TEHERAN, KOMPAS.com - Diplomat tinggi Iran mendesak Presiden Amerika Serikat (AS) Joe Biden pada Sabtu (6/2/2021) untuk bertindak cepat dan mengembalikan Washington ke perjanjian nuklir 2015.
Melansir The Times of Israel, dengan begitu, Iran berharap AS akan segera mengakhiri sanksi kepada negara itu maksimal pada 21 Februari, jika tidak, sikap pemerintah Iran akan "mengeras" sesudah tanggal tersebut.
Dalam wawancara dengan media Iran Hamshahri, Menteri Luar Negeri Iran Mohammad Javad Zarif mengatakan undang-undang parlemen baru-baru ini memaksa pemerintah untuk memperkuat pendiriannya terhadap AS jika sanksi tidak dikurangi dalam 2 pekan, lapor Reuters.

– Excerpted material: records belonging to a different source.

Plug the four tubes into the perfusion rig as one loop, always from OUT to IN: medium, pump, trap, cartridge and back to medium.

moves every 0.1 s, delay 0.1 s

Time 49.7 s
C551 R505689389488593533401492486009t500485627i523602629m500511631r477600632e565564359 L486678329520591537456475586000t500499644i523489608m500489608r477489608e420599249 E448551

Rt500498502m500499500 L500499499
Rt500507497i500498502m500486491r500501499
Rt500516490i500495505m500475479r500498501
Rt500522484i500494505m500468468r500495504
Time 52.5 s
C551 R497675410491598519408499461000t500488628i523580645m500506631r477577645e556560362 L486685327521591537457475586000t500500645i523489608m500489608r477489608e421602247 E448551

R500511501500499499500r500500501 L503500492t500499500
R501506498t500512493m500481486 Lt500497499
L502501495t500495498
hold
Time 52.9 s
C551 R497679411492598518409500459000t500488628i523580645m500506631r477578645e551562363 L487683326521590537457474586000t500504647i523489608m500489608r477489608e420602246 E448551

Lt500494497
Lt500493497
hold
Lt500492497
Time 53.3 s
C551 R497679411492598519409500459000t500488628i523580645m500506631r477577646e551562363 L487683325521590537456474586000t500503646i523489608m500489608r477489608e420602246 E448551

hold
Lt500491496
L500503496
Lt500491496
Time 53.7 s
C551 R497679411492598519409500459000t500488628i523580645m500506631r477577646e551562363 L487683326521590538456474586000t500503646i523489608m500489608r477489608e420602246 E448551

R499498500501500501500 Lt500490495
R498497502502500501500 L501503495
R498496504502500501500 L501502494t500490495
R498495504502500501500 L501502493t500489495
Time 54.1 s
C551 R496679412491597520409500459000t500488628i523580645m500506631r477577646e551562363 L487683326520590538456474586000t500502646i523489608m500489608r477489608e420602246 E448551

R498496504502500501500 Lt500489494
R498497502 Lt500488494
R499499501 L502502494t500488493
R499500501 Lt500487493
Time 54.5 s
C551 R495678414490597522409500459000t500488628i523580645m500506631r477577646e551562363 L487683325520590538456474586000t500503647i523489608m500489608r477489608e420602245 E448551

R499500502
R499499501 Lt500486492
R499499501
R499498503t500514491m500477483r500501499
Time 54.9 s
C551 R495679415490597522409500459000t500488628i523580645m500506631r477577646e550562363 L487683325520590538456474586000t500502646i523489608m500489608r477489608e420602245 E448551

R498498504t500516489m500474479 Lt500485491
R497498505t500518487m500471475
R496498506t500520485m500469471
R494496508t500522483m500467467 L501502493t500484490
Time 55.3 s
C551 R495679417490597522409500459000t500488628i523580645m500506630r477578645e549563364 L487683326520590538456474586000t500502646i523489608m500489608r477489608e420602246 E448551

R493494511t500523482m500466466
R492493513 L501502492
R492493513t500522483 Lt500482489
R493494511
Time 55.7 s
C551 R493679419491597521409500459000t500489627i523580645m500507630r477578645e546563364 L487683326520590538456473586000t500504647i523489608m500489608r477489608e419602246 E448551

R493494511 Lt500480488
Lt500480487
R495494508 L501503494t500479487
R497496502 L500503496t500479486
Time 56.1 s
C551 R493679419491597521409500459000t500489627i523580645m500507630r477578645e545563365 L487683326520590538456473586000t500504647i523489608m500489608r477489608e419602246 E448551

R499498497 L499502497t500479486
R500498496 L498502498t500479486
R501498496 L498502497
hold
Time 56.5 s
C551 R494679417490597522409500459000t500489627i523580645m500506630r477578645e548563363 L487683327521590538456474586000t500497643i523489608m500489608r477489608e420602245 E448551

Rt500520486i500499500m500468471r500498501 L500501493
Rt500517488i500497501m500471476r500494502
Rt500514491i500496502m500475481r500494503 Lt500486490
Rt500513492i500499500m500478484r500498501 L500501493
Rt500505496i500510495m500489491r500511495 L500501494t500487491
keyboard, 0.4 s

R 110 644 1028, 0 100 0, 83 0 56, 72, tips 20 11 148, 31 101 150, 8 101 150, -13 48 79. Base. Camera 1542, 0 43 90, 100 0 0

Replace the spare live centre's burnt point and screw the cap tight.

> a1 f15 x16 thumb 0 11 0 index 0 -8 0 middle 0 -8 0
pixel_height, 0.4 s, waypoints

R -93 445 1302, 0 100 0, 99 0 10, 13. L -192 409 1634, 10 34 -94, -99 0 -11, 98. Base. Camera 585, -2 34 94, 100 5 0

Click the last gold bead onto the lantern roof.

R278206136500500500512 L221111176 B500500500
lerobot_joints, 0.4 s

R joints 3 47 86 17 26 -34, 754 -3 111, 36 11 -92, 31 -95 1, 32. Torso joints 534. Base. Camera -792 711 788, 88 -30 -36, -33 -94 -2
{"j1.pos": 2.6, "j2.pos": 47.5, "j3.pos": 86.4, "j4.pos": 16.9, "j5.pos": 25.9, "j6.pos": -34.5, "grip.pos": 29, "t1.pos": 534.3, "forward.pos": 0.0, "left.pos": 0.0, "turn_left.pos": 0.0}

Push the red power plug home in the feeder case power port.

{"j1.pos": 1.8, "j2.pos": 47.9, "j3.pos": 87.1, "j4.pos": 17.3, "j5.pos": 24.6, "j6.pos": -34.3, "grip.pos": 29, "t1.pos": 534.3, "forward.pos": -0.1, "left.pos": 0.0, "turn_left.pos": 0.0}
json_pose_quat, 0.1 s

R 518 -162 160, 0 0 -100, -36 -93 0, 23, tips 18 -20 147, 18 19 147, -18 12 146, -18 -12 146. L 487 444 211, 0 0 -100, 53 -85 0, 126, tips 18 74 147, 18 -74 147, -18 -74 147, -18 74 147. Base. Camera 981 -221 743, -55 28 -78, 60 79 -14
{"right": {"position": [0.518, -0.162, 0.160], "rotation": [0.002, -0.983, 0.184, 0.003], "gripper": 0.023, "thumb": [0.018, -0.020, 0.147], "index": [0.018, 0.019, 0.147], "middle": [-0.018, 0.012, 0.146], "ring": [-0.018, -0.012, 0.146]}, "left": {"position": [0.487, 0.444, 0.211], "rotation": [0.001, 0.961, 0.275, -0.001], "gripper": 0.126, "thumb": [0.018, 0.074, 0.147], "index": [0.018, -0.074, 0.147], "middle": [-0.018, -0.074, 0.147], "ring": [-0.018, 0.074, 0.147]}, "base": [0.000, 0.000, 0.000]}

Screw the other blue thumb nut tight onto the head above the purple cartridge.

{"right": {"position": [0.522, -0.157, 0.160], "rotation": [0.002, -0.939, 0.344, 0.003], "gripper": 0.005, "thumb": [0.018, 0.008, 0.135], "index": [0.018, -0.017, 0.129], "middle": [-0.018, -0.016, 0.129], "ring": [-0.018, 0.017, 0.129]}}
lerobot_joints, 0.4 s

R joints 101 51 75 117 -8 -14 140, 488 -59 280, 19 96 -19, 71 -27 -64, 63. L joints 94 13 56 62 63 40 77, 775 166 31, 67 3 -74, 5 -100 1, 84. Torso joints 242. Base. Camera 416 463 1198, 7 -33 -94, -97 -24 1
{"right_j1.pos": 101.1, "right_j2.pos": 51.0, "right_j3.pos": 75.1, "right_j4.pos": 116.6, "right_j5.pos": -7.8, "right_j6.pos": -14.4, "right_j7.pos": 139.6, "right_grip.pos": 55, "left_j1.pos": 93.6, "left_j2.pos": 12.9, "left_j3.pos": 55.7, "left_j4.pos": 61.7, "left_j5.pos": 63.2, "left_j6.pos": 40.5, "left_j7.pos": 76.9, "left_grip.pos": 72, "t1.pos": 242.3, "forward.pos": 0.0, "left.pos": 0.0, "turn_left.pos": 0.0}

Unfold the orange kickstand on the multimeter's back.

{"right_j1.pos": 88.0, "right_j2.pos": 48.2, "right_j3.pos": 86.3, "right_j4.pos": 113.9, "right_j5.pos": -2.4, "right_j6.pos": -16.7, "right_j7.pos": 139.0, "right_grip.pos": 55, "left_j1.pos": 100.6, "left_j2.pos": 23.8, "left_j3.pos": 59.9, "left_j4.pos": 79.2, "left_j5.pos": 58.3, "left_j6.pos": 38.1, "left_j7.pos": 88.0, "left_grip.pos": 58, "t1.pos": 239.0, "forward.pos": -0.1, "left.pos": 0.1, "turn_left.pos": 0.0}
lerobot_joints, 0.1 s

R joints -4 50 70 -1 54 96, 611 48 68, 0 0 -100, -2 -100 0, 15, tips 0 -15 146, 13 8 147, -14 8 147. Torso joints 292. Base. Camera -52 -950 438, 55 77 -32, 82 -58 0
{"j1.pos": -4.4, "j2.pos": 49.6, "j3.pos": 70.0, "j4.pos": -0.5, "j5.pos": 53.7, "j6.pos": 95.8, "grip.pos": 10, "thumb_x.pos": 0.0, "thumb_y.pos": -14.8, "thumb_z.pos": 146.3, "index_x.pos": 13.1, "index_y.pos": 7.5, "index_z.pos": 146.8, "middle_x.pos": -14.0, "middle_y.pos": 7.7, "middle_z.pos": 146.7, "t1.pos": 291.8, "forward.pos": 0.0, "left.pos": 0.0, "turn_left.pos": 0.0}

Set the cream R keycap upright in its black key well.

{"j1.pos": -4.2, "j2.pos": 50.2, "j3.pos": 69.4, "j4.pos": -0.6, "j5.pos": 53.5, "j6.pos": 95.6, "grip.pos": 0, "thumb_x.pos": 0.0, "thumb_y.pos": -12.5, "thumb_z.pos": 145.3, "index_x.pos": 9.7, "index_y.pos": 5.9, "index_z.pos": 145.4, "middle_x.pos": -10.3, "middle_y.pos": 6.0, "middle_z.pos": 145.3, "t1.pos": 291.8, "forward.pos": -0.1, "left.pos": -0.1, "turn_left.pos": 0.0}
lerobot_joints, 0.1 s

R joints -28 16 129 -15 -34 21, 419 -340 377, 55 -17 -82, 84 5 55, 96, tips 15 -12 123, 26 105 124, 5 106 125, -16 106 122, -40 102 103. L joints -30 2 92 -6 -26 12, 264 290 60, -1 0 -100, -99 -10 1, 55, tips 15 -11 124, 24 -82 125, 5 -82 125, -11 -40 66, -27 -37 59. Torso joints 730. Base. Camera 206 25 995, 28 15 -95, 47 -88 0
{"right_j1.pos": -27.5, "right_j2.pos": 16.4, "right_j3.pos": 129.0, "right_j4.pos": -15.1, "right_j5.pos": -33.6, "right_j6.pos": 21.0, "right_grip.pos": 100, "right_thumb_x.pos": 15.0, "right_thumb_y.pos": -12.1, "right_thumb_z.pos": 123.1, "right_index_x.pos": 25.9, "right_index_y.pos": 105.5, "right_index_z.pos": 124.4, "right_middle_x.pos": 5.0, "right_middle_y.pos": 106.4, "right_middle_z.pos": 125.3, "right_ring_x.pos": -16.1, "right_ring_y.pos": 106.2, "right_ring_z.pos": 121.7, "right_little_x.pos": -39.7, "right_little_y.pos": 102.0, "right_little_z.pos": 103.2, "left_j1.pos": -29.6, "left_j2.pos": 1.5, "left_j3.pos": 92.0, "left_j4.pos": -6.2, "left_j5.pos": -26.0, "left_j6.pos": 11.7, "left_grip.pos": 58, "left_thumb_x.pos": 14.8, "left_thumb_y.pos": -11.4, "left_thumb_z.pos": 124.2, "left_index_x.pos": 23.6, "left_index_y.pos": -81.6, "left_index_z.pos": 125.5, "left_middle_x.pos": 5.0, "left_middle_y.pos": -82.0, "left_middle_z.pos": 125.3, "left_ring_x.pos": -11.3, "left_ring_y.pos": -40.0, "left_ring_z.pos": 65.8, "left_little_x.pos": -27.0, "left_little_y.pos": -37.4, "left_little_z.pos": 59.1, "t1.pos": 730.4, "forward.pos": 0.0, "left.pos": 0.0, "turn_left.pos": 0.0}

Baca juga: Menlu AS Bahas Kesepakatan Nuklir Iran dengan Inggris, Perancis dan Jerman
Sebelumnya pada Desember, Parlemen Iran yang dipimpin kelompok garis keras mengesahkan undang-undang yang menetapkan batas waktu 2 bulan untuk pelonggaran sanksi.
"Waktu hampir habis untuk orang Amerika, karena adanya RUU parlemen dan suasana pemilihan yang akan mengikuti Tahun Baru Iran," kata Zarif.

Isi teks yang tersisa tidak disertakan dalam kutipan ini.